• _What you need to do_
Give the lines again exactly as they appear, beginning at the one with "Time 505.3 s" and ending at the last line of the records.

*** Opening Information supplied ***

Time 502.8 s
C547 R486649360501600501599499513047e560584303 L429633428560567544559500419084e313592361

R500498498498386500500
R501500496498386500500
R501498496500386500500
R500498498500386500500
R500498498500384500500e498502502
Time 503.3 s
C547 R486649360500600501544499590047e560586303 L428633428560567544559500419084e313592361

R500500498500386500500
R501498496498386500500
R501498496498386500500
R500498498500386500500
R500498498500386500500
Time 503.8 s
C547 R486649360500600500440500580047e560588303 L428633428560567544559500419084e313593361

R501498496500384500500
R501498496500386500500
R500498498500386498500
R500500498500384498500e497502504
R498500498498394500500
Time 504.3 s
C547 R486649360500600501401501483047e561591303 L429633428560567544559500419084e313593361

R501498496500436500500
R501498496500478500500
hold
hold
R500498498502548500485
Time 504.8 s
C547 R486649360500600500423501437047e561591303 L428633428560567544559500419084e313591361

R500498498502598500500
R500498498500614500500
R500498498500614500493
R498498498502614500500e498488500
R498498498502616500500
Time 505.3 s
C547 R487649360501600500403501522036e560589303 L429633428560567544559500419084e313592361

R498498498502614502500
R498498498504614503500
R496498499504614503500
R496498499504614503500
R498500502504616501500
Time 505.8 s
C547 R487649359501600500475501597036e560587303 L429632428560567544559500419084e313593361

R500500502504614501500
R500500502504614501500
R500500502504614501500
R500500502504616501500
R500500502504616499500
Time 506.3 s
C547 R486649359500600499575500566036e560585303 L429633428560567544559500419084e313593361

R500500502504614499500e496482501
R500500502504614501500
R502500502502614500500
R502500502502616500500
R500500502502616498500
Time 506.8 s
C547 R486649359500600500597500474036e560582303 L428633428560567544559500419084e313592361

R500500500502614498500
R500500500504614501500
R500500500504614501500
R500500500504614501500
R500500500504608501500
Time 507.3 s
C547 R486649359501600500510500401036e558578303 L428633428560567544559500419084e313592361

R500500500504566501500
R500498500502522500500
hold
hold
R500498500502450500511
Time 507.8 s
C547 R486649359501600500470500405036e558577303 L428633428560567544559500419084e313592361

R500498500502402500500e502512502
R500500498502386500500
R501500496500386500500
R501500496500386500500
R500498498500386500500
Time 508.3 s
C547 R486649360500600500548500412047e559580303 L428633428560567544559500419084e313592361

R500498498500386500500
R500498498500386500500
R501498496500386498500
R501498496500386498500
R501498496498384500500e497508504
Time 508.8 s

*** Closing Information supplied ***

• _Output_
Time 505.3 s
C547 R487649360501600500403501522036e560589303 L429633428560567544559500419084e313592361

R498498498502614502500
R498498498504614503500
R496498499504614503500
R496498499504614503500
R498500502504616501500
Time 505.8 s
C547 R487649359501600500475501597036e560587303 L429632428560567544559500419084e313593361

R500500502504614501500
R500500502504614501500
R500500502504614501500
R500500502504616501500
R500500502504616499500
Time 506.3 s
C547 R486649359500600499575500566036e560585303 L429633428560567544559500419084e313593361

R500500502504614499500e496482501
R500500502504614501500
R502500502502614500500
R502500502502616500500
R500500502502616498500
Time 506.8 s
C547 R486649359500600500597500474036e560582303 L428633428560567544559500419084e313592361

R500500500502614498500
R500500500504614501500
R500500500504614501500
R500500500504614501500
R500500500504608501500
Time 507.3 s
C547 R486649359501600500510500401036e558578303 L428633428560567544559500419084e313592361

R500500500504566501500
R500498500502522500500
hold
hold
R500498500502450500511
Time 507.8 s
C547 R486649359501600500470500405036e558577303 L428633428560567544559500419084e313592361

R500498500502402500500e502512502
R500500498502386500500
R501500496500386500500
R501500496500386500500
R500498498500386500500
Time 508.3 s
C547 R486649360500600500548500412047e559580303 L428633428560567544559500419084e313592361

R500498498500386500500
R500498498500386500500
R501498496500386498500
R501498496500386498500
R501498496498384500500e497508504
Time 508.8 s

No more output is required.